Master's thesis algorithm based on RoarGraph. The project is split into two crates mimicgraph-core and mimicgraph-cli. The core crate implements the algorithm, which is then used by the CLI crate to build and evaluate datasets.
When the size and dimensionality of a dataset grow too large, we reach for Approximate Nearest Neighbors Search (ANNS) to answer queries that would otherwise be prohibitively slow to answer exactly. In recent years, some subproblems in the field have gained increased focus, such as Filtered ANNS, where we impose strict requirements on the search result, or out-of-distribution (OOD) queries that represent data of a different type to what is in the dataset. The current ANNS landscape is dominated by graph-based indices that do an expensive index construction operation upfront in order to save time when serving user queries. RoarGraph is such an algorithm; it builds a bipartite graph of the corpus and queries from the ground truth, projecting it into a final index. We take RoarGraph and drastically shorten its construction time by estimating the ground truth rather than computing it exactly. Then we more than make up the lost performance by adding more edges to the bipartite graph. The result is MimicGraph, an ANNS algorithm based on imitating another ANNS algorithm and scaling it up, while keeping build times short. This framing leads us to mimicking the filtered ANNS algorithm FilteredVamana, showing how MimicGraph can adapt to different workloads. Our results show generally better performance than RoarGraph and the state-of-the-art HNSW, all while building up to 10$\times$ faster than any of them. To ease its use, we present a method for fast parameter tuning based on dataset characteristics.

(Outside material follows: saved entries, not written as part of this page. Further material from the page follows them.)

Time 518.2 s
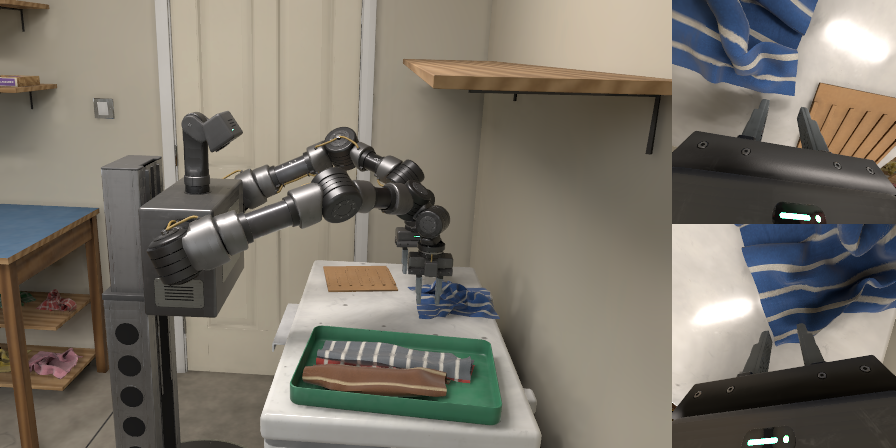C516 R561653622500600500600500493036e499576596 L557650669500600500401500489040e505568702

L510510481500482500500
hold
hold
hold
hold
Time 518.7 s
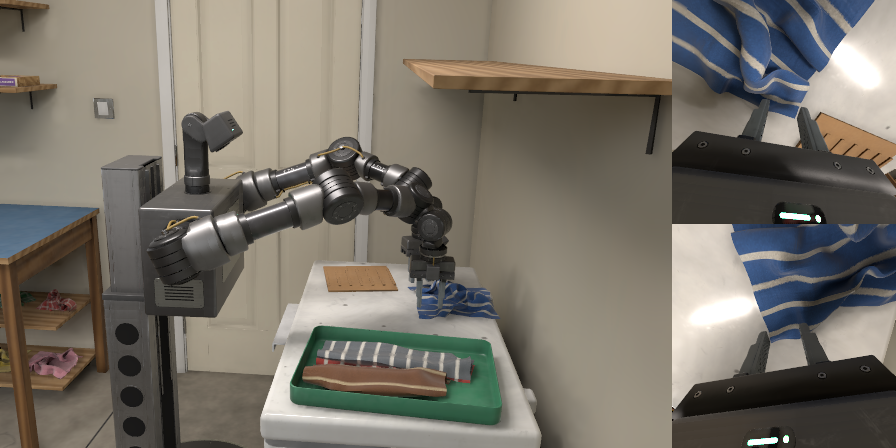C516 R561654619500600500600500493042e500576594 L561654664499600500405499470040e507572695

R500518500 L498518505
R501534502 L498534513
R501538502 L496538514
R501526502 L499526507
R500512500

In the mimicgraph directory, build with native optimizations
RUSTFLAGS="-C target-cpu=native" cargo build --releaseThe binary has a handful of subcommands
$ ./target/release/mimicgraph
Usage: mimicgraph [OPTIONS] <COMMAND>
Commands:
eval Build index artifacts and evaluate recall
build Build index artifacts
ground-truth Compute ground truth for given queries
inspect Inspect artifact files written by mimicgraph-cli
help Print this message or the help of the given subcommand(s)
To build and evaluate against HNSW (and/or RoarGraph) use the eval command with a --datafile
./target/release/mimicgraph eval --datafile llama-128-ip.hdf5The datafile must be an HDF5 file with datasets "points" and "query_points". If using filtered mode, there must additionally be two groups "labels and "query_labels" with datasets "data", "indices", and "indptr", representing CSR matrices.